A nuclear fusion start-up says it has hit temperatures of 37 million° Celsius at a “fraction of the complexity and cost” of its rivals.
Scientists at Zap Energy say they have “joined the rarefied ranks” to make a plasma that replicates the core of the Sun.
The extreme heat is needed to make parts of atoms fuse together – unleashing massive amounts of carbon-free energy, as the Sun does.
Funded by oil and gas giant Chevron and the Bill Gates-founded Breakthrough Energy, scientists at US company Zap are among many trying to make this work on Earth.
What they have not yet done is produced more energy than it costs to achieve the massive temperatures, a key milestone known as “energy gain”.
The first energy gain was reported by US scientists in 2022, raising hopes for fusion's potential as a near-limitless power source that could help tackle climate change.
Zap's chief scientist Uri Shumlak said the company's tests “paint a good overall picture of a fusion plasma with room to scale towards energy gain”.
The Zap device is based on a concept called a “Z pinch”, in which the intensely hot plasma is confined in a small space, only few metres wide and high.
Leading fusion research uses a much larger machine called a tokamak to trap the plasma in a magnetic cage.
In this “hot soup” of particles, parts of hydrogen atoms – readily available from water – would collide and produce millions of times more energy than burning oil or coal.
Compared to existing nuclear power plants, fusion wouldn't generate long-term radioactive waste requiring storage for thousands of years.
The Z pinch has previously stymied scientists because the plasma would quickly cool down as though there were ice cubes in the soup.
However, Zap Energy says it has mastered this problem with an experiment that lasted “long enough to produce very high temperatures” of between 11 million Celsius and 37 million Celsius.
The temperature at the Sun's core is about 15 million Celsius.
Ben Levitt, the company's head of research and development, said it had hit a “sweet spot where the temperature, density and lifetime of the Z pinch align”.
“These are meticulous, unequivocal measurements, yet made on a device of incredibly modest scale by traditional fusion standards,” he said.
“We’ve still got a lot of work ahead of us, but our performance to date has advanced to a point that we can now stand shoulder to shoulder with some of the world’s pre-eminent fusion devices, but with great efficiency, and at a fraction of the complexity and cost.”

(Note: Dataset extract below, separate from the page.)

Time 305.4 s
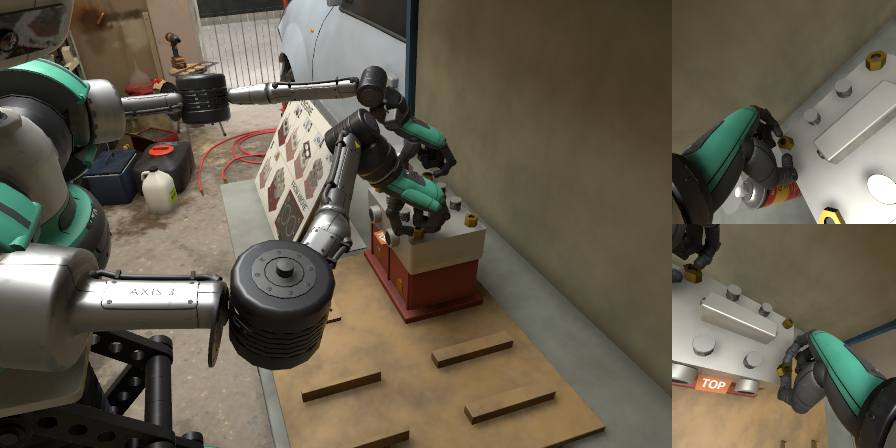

Plans are afoot in the UK to get a prototype fusion plant up and running by 2040.
This means it is doubtful whether any fusion breakthrough would come in time to achieve the world's net zero goals by 2050.
However, proponents of fusion say it could be a long-term energy source beyond that date.
“It would be counter-intuitive if not outright silly to say we’ve reached the deadline in 2050 so now we don’t need it any more,” International Atomic Energy Agency Chief Rafael Grossi said last year.